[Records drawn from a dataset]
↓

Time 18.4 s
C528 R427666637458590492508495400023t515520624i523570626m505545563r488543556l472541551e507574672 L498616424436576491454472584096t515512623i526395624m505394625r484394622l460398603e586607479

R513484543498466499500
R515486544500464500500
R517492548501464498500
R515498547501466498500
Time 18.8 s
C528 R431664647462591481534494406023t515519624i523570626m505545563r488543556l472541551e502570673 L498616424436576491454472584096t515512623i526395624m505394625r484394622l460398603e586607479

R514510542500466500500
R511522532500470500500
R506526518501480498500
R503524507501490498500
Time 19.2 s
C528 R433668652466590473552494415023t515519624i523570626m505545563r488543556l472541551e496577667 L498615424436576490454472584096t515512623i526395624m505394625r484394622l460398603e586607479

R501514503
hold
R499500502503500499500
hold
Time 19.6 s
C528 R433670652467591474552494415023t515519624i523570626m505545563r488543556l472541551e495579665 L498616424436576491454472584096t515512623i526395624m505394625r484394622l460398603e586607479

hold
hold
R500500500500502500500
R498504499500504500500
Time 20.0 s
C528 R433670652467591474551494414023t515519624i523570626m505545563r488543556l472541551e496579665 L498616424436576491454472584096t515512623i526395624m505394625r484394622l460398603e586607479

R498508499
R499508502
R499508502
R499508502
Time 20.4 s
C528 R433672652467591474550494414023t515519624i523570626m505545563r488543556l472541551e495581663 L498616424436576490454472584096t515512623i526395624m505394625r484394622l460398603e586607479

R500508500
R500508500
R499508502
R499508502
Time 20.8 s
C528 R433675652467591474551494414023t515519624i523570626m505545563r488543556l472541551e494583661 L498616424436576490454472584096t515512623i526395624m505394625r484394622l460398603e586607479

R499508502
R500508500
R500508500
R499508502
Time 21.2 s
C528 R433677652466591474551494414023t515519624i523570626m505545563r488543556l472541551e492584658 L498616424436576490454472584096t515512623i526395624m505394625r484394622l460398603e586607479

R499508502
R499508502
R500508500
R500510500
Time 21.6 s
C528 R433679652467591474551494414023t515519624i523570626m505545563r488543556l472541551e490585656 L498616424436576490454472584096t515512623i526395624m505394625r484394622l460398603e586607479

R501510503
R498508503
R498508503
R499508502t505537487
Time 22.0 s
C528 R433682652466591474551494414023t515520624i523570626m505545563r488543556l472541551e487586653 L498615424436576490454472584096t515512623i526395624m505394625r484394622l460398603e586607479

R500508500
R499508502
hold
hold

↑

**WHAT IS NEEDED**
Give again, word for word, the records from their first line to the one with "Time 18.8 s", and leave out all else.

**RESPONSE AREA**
Time 18.4 s
C528 R427666637458590492508495400023t515520624i523570626m505545563r488543556l472541551e507574672 L498616424436576491454472584096t515512623i526395624m505394625r484394622l460398603e586607479

R513484543498466499500
R515486544500464500500
R517492548501464498500
R515498547501466498500
Time 18.8 s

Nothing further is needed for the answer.